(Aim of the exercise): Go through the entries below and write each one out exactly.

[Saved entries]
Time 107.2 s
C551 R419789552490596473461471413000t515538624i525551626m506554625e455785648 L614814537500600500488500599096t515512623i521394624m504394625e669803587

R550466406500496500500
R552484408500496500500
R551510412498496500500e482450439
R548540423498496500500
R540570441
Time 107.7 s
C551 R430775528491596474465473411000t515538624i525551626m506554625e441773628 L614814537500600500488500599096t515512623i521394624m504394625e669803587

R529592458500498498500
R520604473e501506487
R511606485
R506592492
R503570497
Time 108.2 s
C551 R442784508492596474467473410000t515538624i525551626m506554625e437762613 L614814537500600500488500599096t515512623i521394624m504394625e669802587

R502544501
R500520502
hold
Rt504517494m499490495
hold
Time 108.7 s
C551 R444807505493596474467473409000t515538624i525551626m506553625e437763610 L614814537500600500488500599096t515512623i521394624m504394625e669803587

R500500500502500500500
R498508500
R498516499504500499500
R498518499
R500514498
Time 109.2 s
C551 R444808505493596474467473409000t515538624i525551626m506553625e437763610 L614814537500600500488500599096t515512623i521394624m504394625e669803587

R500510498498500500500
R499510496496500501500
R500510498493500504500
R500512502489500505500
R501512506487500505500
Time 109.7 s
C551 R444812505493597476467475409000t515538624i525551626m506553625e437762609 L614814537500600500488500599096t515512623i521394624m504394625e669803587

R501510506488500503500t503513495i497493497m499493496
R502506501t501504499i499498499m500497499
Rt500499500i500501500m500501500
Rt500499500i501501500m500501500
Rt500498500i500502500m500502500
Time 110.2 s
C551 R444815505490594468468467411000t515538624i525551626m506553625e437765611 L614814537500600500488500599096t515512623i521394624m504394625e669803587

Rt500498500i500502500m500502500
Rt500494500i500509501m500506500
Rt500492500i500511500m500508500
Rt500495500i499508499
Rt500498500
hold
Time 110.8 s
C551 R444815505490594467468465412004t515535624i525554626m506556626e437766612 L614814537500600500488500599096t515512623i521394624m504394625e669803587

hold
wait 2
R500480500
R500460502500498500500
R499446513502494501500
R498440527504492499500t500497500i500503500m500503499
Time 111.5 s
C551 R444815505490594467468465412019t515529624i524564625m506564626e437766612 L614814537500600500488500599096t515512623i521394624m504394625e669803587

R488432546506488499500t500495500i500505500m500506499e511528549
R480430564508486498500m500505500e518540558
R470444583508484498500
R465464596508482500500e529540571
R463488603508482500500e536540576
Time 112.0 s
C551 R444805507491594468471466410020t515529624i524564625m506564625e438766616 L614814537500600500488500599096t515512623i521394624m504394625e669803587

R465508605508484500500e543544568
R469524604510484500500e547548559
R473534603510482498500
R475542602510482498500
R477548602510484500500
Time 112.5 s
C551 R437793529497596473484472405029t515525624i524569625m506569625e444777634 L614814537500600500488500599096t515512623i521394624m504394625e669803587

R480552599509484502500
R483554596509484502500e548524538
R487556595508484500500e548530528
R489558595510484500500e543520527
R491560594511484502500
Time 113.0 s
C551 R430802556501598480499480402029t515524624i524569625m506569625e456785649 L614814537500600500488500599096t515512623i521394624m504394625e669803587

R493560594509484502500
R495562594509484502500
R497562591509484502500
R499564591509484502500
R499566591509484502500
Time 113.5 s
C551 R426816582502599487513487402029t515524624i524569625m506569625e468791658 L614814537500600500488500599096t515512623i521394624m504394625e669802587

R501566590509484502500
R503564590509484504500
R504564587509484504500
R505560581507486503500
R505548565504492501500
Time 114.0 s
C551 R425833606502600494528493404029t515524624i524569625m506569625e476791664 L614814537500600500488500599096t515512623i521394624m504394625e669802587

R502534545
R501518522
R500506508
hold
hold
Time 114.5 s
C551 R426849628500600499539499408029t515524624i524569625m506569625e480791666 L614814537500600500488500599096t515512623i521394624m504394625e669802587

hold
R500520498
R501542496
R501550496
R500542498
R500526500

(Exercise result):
Time 107.2 s
C551 R419789552490596473461471413000t515538624i525551626m506554625e455785648 L614814537500600500488500599096t515512623i521394624m504394625e669803587

R550466406500496500500
R552484408500496500500
R551510412498496500500e482450439
R548540423498496500500
R540570441
Time 107.7 s
C551 R430775528491596474465473411000t515538624i525551626m506554625e441773628 L614814537500600500488500599096t515512623i521394624m504394625e669803587

R529592458500498498500
R520604473e501506487
R511606485
R506592492
R503570497
Time 108.2 s
C551 R442784508492596474467473410000t515538624i525551626m506554625e437762613 L614814537500600500488500599096t515512623i521394624m504394625e669802587

R502544501
R500520502
hold
Rt504517494m499490495
hold
Time 108.7 s
C551 R444807505493596474467473409000t515538624i525551626m506553625e437763610 L614814537500600500488500599096t515512623i521394624m504394625e669803587

R500500500502500500500
R498508500
R498516499504500499500
R498518499
R500514498
Time 109.2 s
C551 R444808505493596474467473409000t515538624i525551626m506553625e437763610 L614814537500600500488500599096t515512623i521394624m504394625e669803587

R500510498498500500500
R499510496496500501500
R500510498493500504500
R500512502489500505500
R501512506487500505500
Time 109.7 s
C551 R444812505493597476467475409000t515538624i525551626m506553625e437762609 L614814537500600500488500599096t515512623i521394624m504394625e669803587

R501510506488500503500t503513495i497493497m499493496
R502506501t501504499i499498499m500497499
Rt500499500i500501500m500501500
Rt500499500i501501500m500501500
Rt500498500i500502500m500502500
Time 110.2 s
C551 R444815505490594468468467411000t515538624i525551626m506553625e437765611 L614814537500600500488500599096t515512623i521394624m504394625e669803587

Rt500498500i500502500m500502500
Rt500494500i500509501m500506500
Rt500492500i500511500m500508500
Rt500495500i499508499
Rt500498500
hold
Time 110.8 s
C551 R444815505490594467468465412004t515535624i525554626m506556626e437766612 L614814537500600500488500599096t515512623i521394624m504394625e669803587

hold
wait 2
R500480500
R500460502500498500500
R499446513502494501500
R498440527504492499500t500497500i500503500m500503499
Time 111.5 s
C551 R444815505490594467468465412019t515529624i524564625m506564626e437766612 L614814537500600500488500599096t515512623i521394624m504394625e669803587

R488432546506488499500t500495500i500505500m500506499e511528549
R480430564508486498500m500505500e518540558
R470444583508484498500
R465464596508482500500e529540571
R463488603508482500500e536540576
Time 112.0 s
C551 R444805507491594468471466410020t515529624i524564625m506564625e438766616 L614814537500600500488500599096t515512623i521394624m504394625e669803587

R465508605508484500500e543544568
R469524604510484500500e547548559
R473534603510482498500
R475542602510482498500
R477548602510484500500
Time 112.5 s
C551 R437793529497596473484472405029t515525624i524569625m506569625e444777634 L614814537500600500488500599096t515512623i521394624m504394625e669803587

R480552599509484502500
R483554596509484502500e548524538
R487556595508484500500e548530528
R489558595510484500500e543520527
R491560594511484502500
Time 113.0 s
C551 R430802556501598480499480402029t515524624i524569625m506569625e456785649 L614814537500600500488500599096t515512623i521394624m504394625e669803587

R493560594509484502500
R495562594509484502500
R497562591509484502500
R499564591509484502500
R499566591509484502500
Time 113.5 s
C551 R426816582502599487513487402029t515524624i524569625m506569625e468791658 L614814537500600500488500599096t515512623i521394624m504394625e669802587

R501566590509484502500
R503564590509484504500
R504564587509484504500
R505560581507486503500
R505548565504492501500
Time 114.0 s
C551 R425833606502600494528493404029t515524624i524569625m506569625e476791664 L614814537500600500488500599096t515512623i521394624m504394625e669802587

R502534545
R501518522
R500506508
hold
hold
Time 114.5 s
C551 R426849628500600499539499408029t515524624i524569625m506569625e480791666 L614814537500600500488500599096t515512623i521394624m504394625e669802587

hold
R500520498
R501542496
R501550496
R500542498
R500526500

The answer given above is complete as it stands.